なお、上記実施の形態では、図1に示したように検知センサとしての各検知レバーは、巻取り軸210に埋設しているが、図7に示す変形例のように、第1検知レバー231a´、第2検知レバー231´として巻芯220´側に設けるようにすることもできる(この場合、巻取り軸210側にコネクタを配置)。
また、上記実施の形態においては、第1検知レバー231aと第2検知レバー231bとの検知に基づいて巻取り方向を正逆のいずれかに決定し次いで回転駆動制御を実施するようにしているが、検知手段を1種類に削減することも可能である。
例えば、通常の巻き取り方向を正方向に設定しておき、図5(b)のように第2検知レバー231bが検知信号を出力した場合のみ巻取り軸210の回転方向を逆回転させる制御をするようにして、第1検知レバー231a、導電線233a、第1導電路232a、第1接点234aの系統の各部材を削除してコストダウンを図ることもできる。
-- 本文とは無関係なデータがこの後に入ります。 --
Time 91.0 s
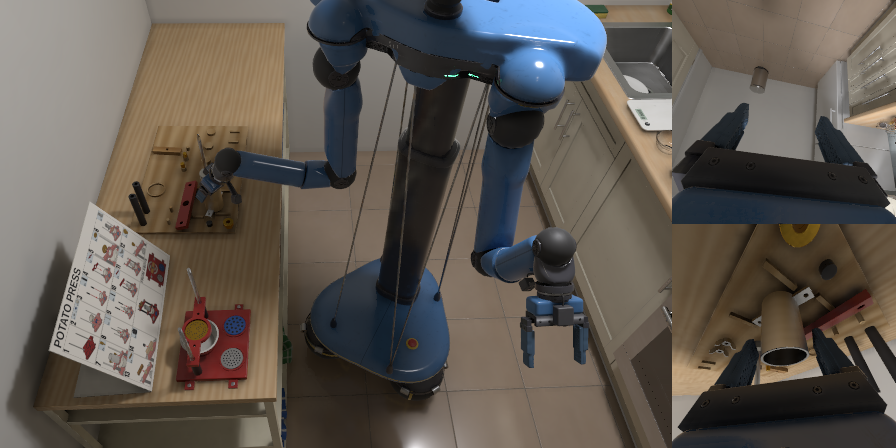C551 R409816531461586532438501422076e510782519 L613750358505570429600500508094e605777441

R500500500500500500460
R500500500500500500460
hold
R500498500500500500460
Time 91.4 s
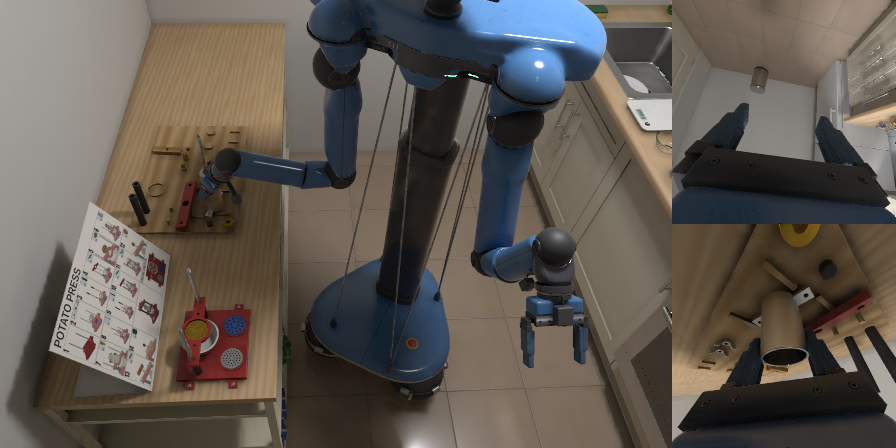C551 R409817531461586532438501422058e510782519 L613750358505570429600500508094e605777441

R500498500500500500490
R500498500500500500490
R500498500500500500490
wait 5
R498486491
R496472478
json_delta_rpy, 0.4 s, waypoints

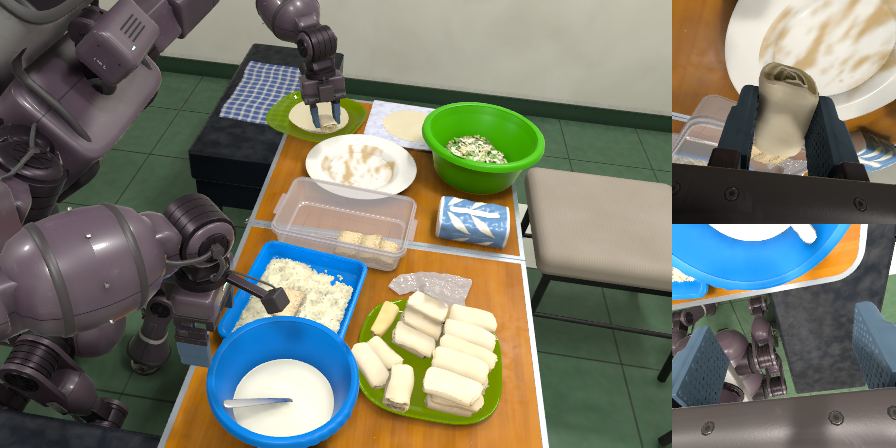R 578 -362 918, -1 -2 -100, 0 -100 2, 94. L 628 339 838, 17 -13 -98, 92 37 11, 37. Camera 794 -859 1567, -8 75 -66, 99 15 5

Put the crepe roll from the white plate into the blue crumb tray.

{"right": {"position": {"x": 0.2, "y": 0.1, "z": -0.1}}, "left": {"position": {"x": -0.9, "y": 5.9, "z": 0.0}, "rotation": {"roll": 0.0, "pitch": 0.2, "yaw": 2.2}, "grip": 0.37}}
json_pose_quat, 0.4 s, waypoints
ところで、上記の説明においては、連続用紙の巻取りのためには巻芯220を用意し、巻取り軸210に巻芯220を固定保持することを前提として説明したが、本発明の巻取り装置200では、必ずしもそのような構成に限定されない。図12は、そのような本発明の別実施形態に係る連続シート巻取り装置を示す一部破断斜視図である。
図12に示すように、本発明の別実施形態に係る巻取り装置240では、巻取り軸250そのものにロール紙23の先端を把持する第1凹部242a、第1押さえ部243a、第2凹部242b、第2押さえ部243bを形成していることと、ロール紙23の先端を検知する第1検知レバー241aと第2検知レバー241bが、上述の実施形態の第1検知レバー231aと第2検知レバー231bよりもレバー先端の長さが異なる(レバー先端が巻取り軸250の外周面から突出していない)点を除いて、その他の構成は上述の実施形態の巻取り軸210と同様である。
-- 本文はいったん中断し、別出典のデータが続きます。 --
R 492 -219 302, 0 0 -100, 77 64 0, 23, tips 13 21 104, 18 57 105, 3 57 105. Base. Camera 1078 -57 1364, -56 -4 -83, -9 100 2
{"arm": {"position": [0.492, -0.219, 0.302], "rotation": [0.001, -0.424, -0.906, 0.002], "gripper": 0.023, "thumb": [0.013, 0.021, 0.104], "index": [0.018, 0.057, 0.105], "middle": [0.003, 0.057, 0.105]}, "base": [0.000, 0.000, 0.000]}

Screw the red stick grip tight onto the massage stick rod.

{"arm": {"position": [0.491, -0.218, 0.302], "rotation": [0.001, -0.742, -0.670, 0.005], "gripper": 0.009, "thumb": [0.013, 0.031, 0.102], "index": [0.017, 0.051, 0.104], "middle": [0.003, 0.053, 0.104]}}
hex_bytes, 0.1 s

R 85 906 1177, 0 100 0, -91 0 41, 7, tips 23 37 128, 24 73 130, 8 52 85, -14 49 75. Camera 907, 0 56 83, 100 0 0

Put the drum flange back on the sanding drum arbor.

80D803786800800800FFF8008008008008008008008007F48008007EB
従って、詳細な説明は省略するが、この別実施形態では、ロール紙23を直接巻取り軸250に巻き取るようにしている。なお、この場合、ロール紙23を巻き取り始める際に、図4(b)で示したようにチャック部を拡開しておく。そして、巻取りが完了した時点で、図4(a)の状態にチャック部を後退させて巻取り時の圧力を解除して巻取り軸250からの脱装を可能とする。このようにすることで、巻芯220を不要にすることができる。
なお、上記説明において、検知センサとしての各検知レバーに変えて、詳細な説明は省略するが図4(b)に示すような公知のフォトセンサ245を用いて用紙の検知を非接触で行うようにすることもできる。
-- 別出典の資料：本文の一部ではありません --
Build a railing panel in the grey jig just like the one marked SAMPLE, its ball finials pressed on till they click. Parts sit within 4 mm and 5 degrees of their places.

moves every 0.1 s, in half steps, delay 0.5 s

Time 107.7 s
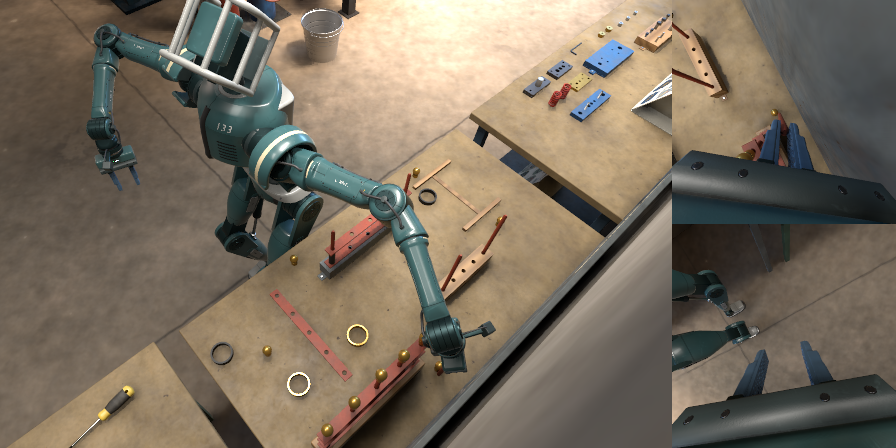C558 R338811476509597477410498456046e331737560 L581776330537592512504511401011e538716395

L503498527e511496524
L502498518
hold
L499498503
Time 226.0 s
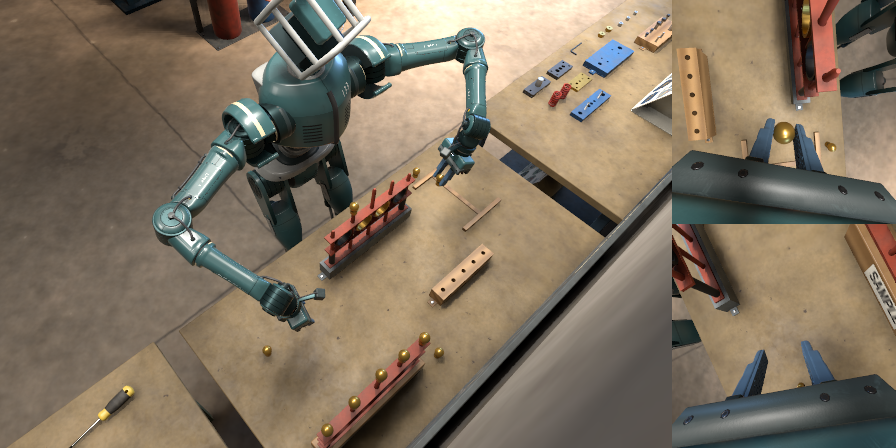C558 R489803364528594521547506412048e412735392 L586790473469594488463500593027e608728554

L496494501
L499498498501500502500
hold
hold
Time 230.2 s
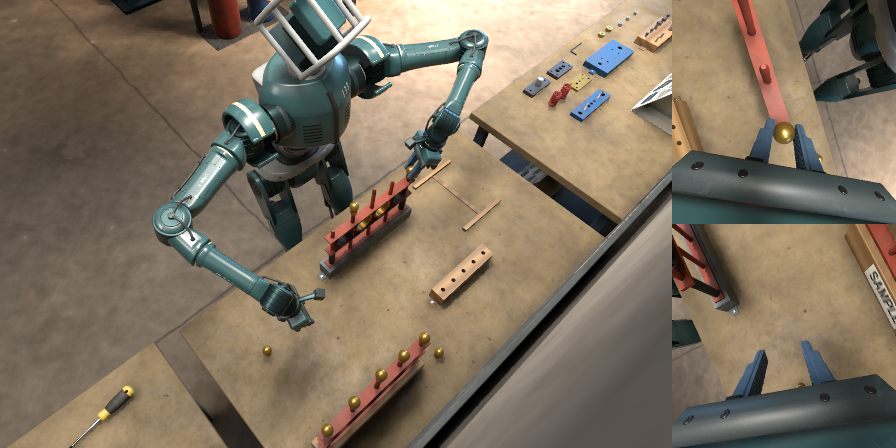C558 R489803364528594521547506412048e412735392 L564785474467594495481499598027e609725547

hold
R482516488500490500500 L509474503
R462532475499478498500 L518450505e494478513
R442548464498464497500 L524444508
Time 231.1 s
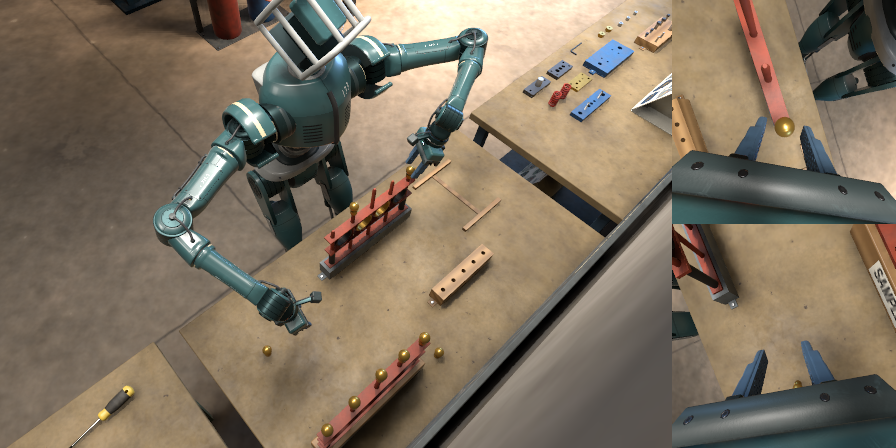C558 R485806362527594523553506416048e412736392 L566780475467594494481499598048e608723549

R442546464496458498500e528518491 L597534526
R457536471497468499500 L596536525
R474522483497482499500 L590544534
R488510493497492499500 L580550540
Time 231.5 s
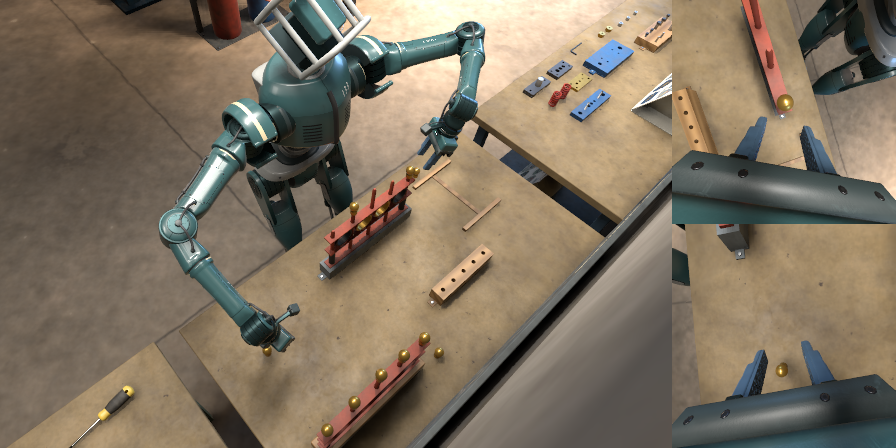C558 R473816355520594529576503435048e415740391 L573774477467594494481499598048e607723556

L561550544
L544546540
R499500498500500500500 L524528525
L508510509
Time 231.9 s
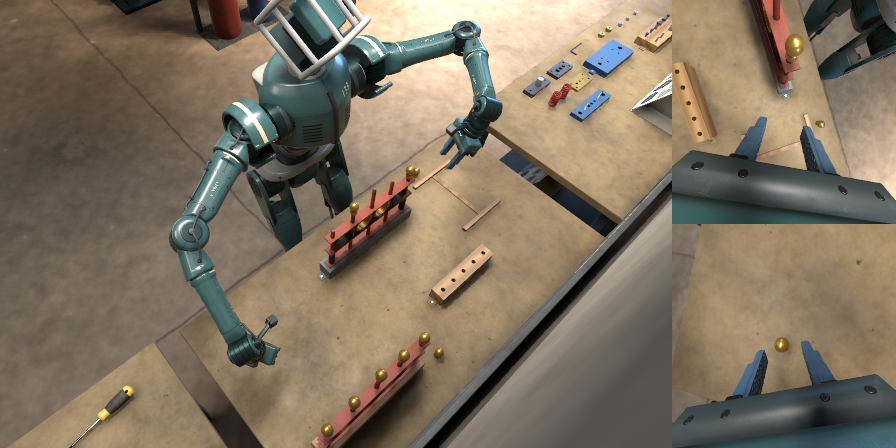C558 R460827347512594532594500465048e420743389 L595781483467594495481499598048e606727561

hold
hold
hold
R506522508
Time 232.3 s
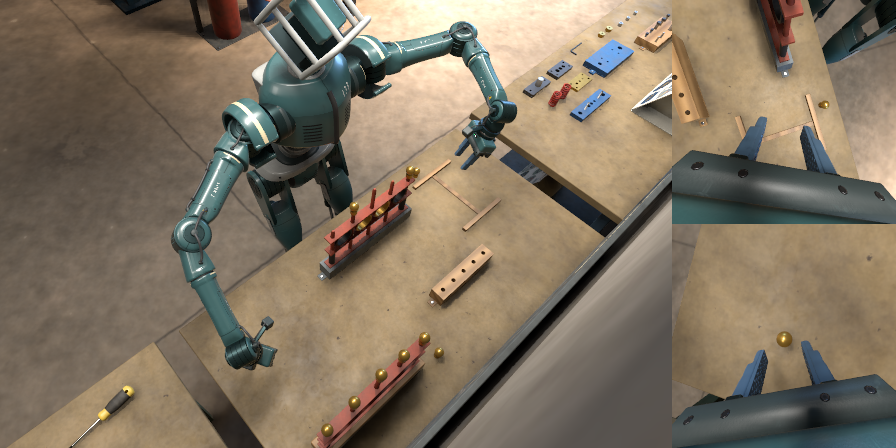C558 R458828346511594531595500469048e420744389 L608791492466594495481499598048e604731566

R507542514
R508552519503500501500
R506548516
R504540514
このように、本発明によれば、用紙先端をスリット状凹部に差し込み支持部に突き当てるだけで簡単に行えるので、固定用のテープが削減でき作業効率が向上する。また、固定位置のバラツキが低減されて、用紙先端の固定部のゆがみや位置のバラツキが少なくなるため、巻取り時の側端部がフラットになり易いメリットがある。そして、用紙検知手段により巻取り方向が自動的に選択されるためトラブルが低減でき、回転方向選択用スイッチや巻芯の削減も可能となる。
以上、本発明の好ましい実施形態について説明したが、本発明は係る特定の実施形態に限定されるものではなく、本発明には、特許請求の範囲に記載された発明とその均等の範囲とが含まれる。以下に、本願出願の当初の特許請求の範囲に記載された発明を付記する。
(付記1)
連続シートを直接または巻芯を介してロール状に巻取る巻取軸と、
該巻取軸を正逆いずれかの回転方向に駆動する回転駆動機構と、
該回転駆動機構の作動と非作動を制御する回転駆動制御手段と、
前記連続シートの先端を前記巻取軸に直接または巻芯を介して把持する把持手段と、
該把持手段に把持された前記連続シートの姿勢を検知する検知手段と、
該検知手段の検知結果に応じて前記回転駆動機構による前記巻取軸の回転方向を正逆いずれかに決定する回転方向決定手段と、
を備えることを特徴とする連続シート巻取り装置。
(付記2)
前記回転駆動制御手段は、前記回転方向決定手段による前記決定から所定時間経過後に前記回転駆動機構を作動させるべく制御する、
ことを特徴とする付記1に記載の連続シート巻取り装置。
(付記3)
前記把持手段は、前記巻取軸の周面長手方向または前記巻芯の周面長手方向に沿って形成され、前記連続シートの先端を異なる姿勢で差し込み可能なスリット状凹部を備える、
ことを特徴とする付記1または2に記載の連続シート巻取り装置。
(付記4)
前記スリット状凹部は、前記巻取軸の回転方向に沿って2箇所備えられる、
ことを特徴とする付記3に記載の連続シート巻取り装置。
(付記5)
前記検知手段は、前記把持手段の近傍に設けられ前記連続シートと接触して該連続シートの有無を検知する検知レバー、または前記連続シートとは非接触で該連続シートの有無を検知するフォトセンサを備える、
ことを特徴とする付記1乃至4のいずれかに記載の連続シート巻取り装置。